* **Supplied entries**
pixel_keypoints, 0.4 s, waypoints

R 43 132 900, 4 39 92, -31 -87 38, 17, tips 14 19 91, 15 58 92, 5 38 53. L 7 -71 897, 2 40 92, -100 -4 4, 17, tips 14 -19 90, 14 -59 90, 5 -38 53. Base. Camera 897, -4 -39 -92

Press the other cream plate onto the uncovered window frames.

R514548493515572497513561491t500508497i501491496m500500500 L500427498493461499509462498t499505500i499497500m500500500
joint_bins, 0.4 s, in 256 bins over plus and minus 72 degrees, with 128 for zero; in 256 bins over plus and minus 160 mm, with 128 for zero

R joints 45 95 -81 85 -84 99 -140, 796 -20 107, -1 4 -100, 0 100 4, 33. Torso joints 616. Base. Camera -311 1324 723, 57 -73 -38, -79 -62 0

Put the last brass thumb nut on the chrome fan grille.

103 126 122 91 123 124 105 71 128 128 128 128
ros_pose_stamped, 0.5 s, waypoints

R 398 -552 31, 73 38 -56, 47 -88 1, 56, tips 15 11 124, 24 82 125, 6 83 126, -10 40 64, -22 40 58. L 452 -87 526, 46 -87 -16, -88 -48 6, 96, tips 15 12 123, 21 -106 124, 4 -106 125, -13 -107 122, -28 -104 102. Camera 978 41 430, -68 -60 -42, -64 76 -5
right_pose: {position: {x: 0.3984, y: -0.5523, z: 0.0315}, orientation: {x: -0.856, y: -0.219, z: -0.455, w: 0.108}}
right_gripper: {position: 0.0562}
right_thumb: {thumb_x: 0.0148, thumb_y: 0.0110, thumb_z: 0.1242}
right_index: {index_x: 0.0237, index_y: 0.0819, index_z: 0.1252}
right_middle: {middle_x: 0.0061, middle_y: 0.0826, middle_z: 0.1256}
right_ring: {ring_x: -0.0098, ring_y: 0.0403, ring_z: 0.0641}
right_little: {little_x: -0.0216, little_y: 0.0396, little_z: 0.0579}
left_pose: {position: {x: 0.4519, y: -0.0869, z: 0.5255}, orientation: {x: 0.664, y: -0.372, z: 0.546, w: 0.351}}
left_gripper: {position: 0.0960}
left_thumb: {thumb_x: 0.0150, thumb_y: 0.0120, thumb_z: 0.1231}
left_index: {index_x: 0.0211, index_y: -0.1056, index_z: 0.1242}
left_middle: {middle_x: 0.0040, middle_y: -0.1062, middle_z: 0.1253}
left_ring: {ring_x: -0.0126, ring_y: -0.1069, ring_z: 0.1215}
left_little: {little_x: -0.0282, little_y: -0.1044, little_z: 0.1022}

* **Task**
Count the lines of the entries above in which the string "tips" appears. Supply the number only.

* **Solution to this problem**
2